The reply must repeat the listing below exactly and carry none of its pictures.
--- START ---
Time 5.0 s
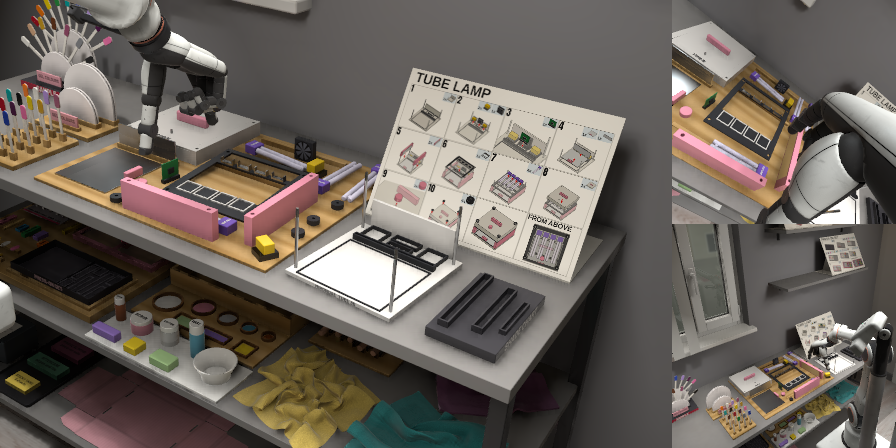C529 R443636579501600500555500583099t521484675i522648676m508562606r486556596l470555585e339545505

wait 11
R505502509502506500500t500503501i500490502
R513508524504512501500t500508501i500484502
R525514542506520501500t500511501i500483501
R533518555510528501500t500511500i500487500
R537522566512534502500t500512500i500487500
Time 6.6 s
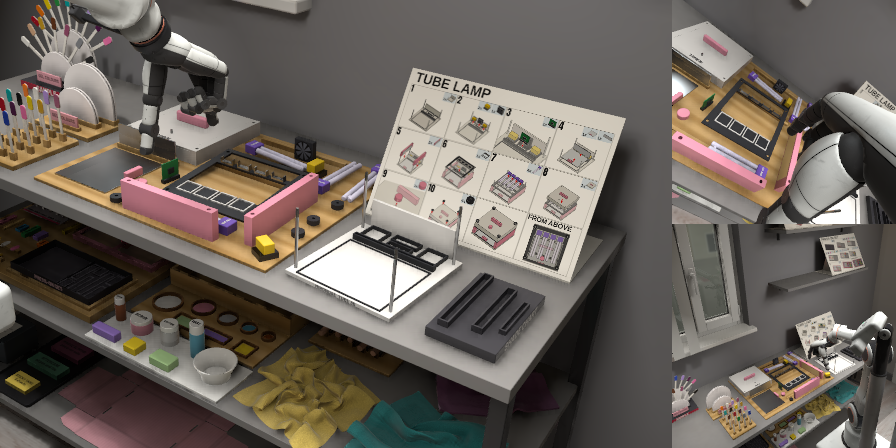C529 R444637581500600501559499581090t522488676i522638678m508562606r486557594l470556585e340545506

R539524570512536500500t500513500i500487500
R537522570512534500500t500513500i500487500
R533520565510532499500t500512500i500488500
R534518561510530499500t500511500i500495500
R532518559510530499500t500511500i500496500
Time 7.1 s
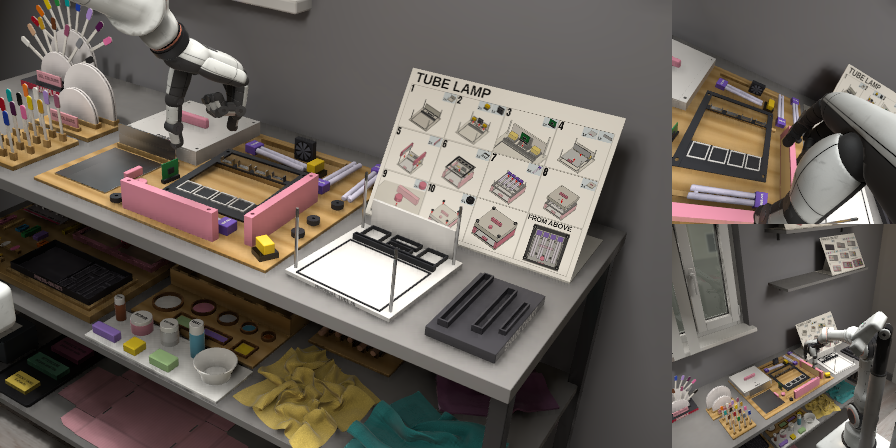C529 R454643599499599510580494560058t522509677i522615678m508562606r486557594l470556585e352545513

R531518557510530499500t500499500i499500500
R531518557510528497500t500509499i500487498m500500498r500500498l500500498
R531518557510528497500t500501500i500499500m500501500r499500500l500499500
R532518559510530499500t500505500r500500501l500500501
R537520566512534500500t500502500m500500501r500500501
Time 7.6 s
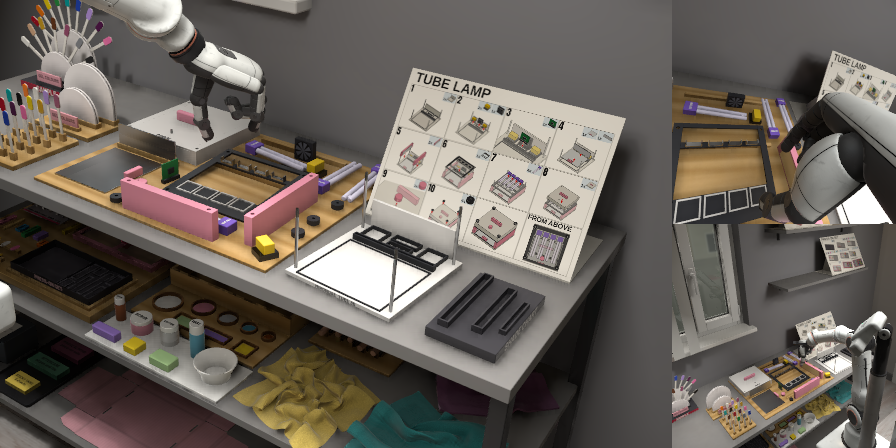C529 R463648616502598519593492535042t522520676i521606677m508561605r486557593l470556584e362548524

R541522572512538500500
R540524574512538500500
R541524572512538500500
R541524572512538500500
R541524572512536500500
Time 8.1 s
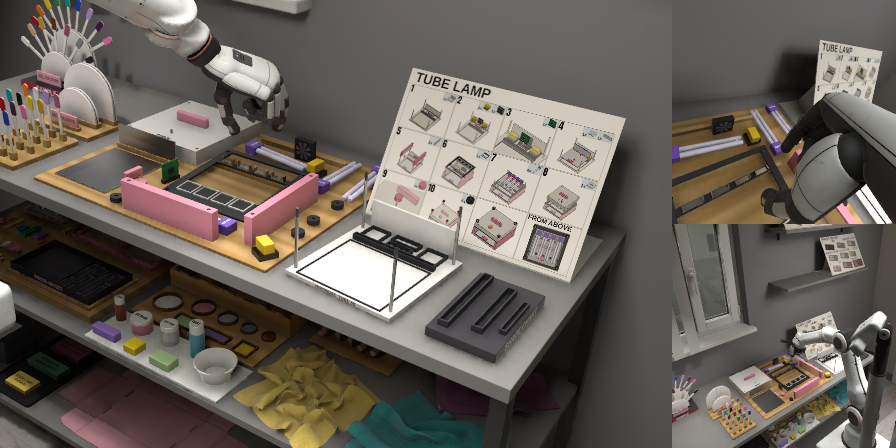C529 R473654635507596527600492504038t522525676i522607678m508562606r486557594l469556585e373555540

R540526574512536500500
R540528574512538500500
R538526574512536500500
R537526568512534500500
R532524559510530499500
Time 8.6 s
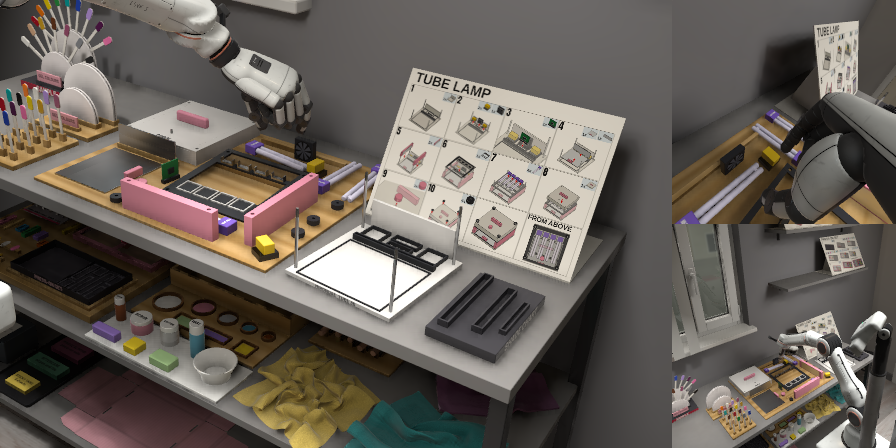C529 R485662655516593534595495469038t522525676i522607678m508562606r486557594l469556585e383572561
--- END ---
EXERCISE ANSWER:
Time 5.0 s
C529 R443636579501600500555500583099t521484675i522648676m508562606r486556596l470555585e339545505

wait 11
R505502509502506500500t500503501i500490502
R513508524504512501500t500508501i500484502
R525514542506520501500t500511501i500483501
R533518555510528501500t500511500i500487500
R537522566512534502500t500512500i500487500
Time 6.6 s
C529 R444637581500600501559499581090t522488676i522638678m508562606r486557594l470556585e340545506

R539524570512536500500t500513500i500487500
R537522570512534500500t500513500i500487500
R533520565510532499500t500512500i500488500
R534518561510530499500t500511500i500495500
R532518559510530499500t500511500i500496500
Time 7.1 s
C529 R454643599499599510580494560058t522509677i522615678m508562606r486557594l470556585e352545513

R531518557510530499500t500499500i499500500
R531518557510528497500t500509499i500487498m500500498r500500498l500500498
R531518557510528497500t500501500i500499500m500501500r499500500l500499500
R532518559510530499500t500505500r500500501l500500501
R537520566512534500500t500502500m500500501r500500501
Time 7.6 s
C529 R463648616502598519593492535042t522520676i521606677m508561605r486557593l470556584e362548524

R541522572512538500500
R540524574512538500500
R541524572512538500500
R541524572512538500500
R541524572512536500500
Time 8.1 s
C529 R473654635507596527600492504038t522525676i522607678m508562606r486557594l469556585e373555540

R540526574512536500500
R540528574512538500500
R538526574512536500500
R537526568512534500500
R532524559510530499500
Time 8.6 s
C529 R485662655516593534595495469038t522525676i522607678m508562606r486557594l469556585e383572561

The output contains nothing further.